Setting the Right API Version:

  • To use a specific API version, set the ETCDCTL_API environment variable.

  • For Version 3, use this command:

      export ETCDCTL_API=3
    

Certificates for Authentication:

  • ETCDCTL needs certificates to authenticate with the ETCD API Server.

  • These certificates are stored in the etcd-master directory:

    • --cacert /etc/kubernetes/pki/etcd/ca.crt

    • --cert /etc/kubernetes/pki/etcd/server.crt

    • --key /etc/kubernetes/pki/etcd/server.key

Putting It All Together:

  • To run commands, make sure to:

    • Set the desired API version using ETCDCTL_API.

    • Specify the path to certificate files for authentication.

Example Command:

  • Here's how a command to retrieve keys might look:

      kubectl exec etcd-controlplane -n kube-system -- sh -c "ETCDCTL_API=3 etcdctl get / --prefix --keys-only --limit=10 --cacert /etc/kubernetes/pki/etcd/ca.crt --cert /etc/kubernetes/pki/etcd/server.crt --key /etc/kubernetes/pki/etcd/server.key"
    

In simple terms, ETCDCTL is a tool for talking to ETCD. It can speak two different languages: API Version 2 and Version 3, each with its own set of commands.
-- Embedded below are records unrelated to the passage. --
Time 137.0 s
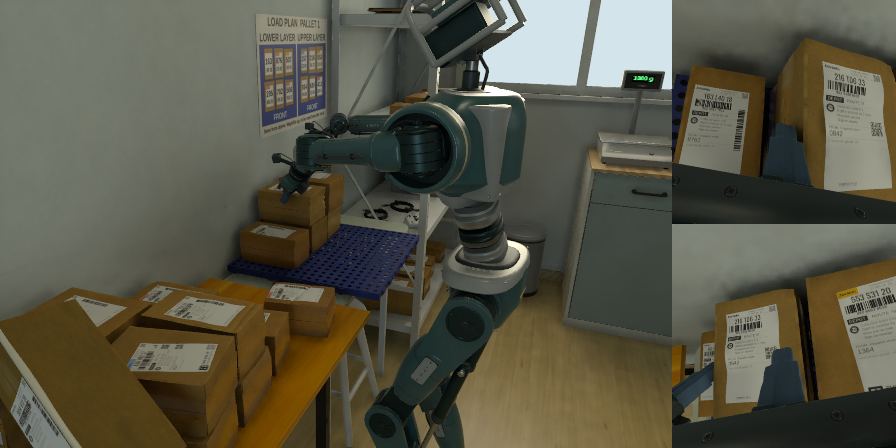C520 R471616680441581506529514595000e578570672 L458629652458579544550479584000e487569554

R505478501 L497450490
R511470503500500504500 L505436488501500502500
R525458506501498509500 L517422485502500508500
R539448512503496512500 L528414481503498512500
To use a specific version, you set ETCDCTL_API. And, to authenticate, ETCDCTL needs certificates that are stored in specific paths. So, when you're running ETCDCTL commands, remember to specify the right API version and the paths to the certificate files.

KubeAPI Server

Introduction:

  • Kube-apiserver is the most important component in Kubernetes.

  • It's like the captain of the ship, making decisions and handling requests.

Responsibilities:

  • Authenticating and Validating: Kube-apiserver makes sure requests to the cluster are coming from legitimate sources and that they're valid.

  • Data Handling: It reads, writes, and updates data in the ETCD key-value store.

  • Direct Interaction with ETCD: Kube-apiserver is the only component that directly interacts with ETCD. Other components like kube-scheduler, kube-controller-manager, and kubelet use Kube-apiserver to update the cluster.

Installing kube-apiserver:

  • If you're using kubeadm to set up, you don't need to worry about this. It's handled for you.

  • If you're setting up manually, you can download kube-apiserver binary from Kubernetes release page.

    • For instance, to download v1.13.0:

        wget https://storage.googleapis.com/kubernetes-release/release/v1.13.0/bin/linux/amd64/kube-apiserver
      

Viewing kube-apiserver - Kubeadm:

  • kubeadm sets up kube-apiserver as a pod in the kube-system namespace on the master node.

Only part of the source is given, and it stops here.